Laurence Lacey, partner in the commercial property team at national law firm Clarke Willmott LLP, shares his thoughts on the implications for new commercial developments and re-purposing of existing buildings and estates following the publication of the Energy White Paper.
The term “green development” has been around for several decades. Green development considers the social and environmental impact of either a new or re-purposing of an existing development through the lens of three guiding pillars. Firstly, does the development address the values of community taking into consideration cultural sensitivities. Secondly, what environmental impact will the development have in protecting or damaging the ecosystem the development resides. Thirdly, what resources are being used in terms of energy usage and carbon neutrality.
With this in mind I was interested to see how the Energy White Paper would support and positively impact the drive for greener developments. Some commentators have described the Paper as the biggest announcement in the energy sector since the Electricity Act of 1989 and if you look at how energy was generated then compared to now, the marketplace has totally been turned on its head with green energy generation now dominating.
The paper articulates how it will transform energy, support a green recovery from Covid-19 and create a fairer deal for consumers with specific actions to support objectives. We should not underestimate the long-term impact of Covid-19 on the commercial property sector. In many respects the Paper forms part of a larger agenda including the 10 Point Green Industrial Plan and National Infrastructure Strategy, all of which supports the acceleration of greener developments, not just new build, also retrofit or repurposing.
Over recent months, due to Covid-19 and the acceleration of on-line businesses towns and cities across the UK are undergoing significant change with swathes of retail estate becoming empty and surplus to requirement.
You just have to look at the growing list of retailers going into administration in 2020 including Arcadia Group (444 stores), Debenhams (124), Jager (423), Harveys (105), Brighthouse (240) just to name but a few, to see the impact this will have. In addition, many office-based businesses are reviewing the way they work with increasing numbers stating they will not need the amount of space they currently have.
With this backdrop this creates a challenge and opportunity for developers, landlords and investors alike of existing commercial properties. Yes, there will be a disruption in revenue, but it also gives an opening to undertake work on these buildings to become carbon neutral.
There is a view that I share that if a building is not carbon neutral within the next 15 or maybe 10 years’ time, they could be stranded assets with significantly reduced financial value. With 80% of existing buildings going to be around in 2050 according to the Green Building Council urgent action is needed. With empty offices and retail outlets, developers and landlords have an opportunity to engage and work with prospective tenants who are increasingly looking at their own carbon footprint to ensure the place they work form is not just fit for purpose, aesthetically pleasing but is net zero.

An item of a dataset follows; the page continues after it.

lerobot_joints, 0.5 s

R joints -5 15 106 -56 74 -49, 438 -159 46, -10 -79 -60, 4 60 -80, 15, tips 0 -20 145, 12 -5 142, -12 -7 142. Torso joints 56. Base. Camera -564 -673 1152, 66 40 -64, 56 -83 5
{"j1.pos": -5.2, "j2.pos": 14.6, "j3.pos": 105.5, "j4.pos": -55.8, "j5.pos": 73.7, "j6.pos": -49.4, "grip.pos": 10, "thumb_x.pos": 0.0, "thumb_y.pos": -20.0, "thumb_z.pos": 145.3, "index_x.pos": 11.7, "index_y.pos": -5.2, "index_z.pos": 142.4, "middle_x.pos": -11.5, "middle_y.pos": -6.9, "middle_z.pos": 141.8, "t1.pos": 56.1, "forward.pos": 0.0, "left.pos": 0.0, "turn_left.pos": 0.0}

When looking at new commercial developments, the direction of Government travel is clear with the commitment to make homes, hospitals and workplaces more energy efficient. The ramping up of installation of heat pumps from 30,000 per year to 600,000 per year by 2028; the requirement that all non-domestic properties to be EPC Band B by 2030; and the opportunities of hydrogen being introduced in the gas network amongst other measures mean developers will need to fully embrace the “Green Development Revolution” which had already started before the Energy White Paper. Even today new developments whether office, industrial or warehousing which are in progress are not as energy efficient or forward thinking as they could be, potentially placing the landlord in a difficult situation in a relatively short time frame.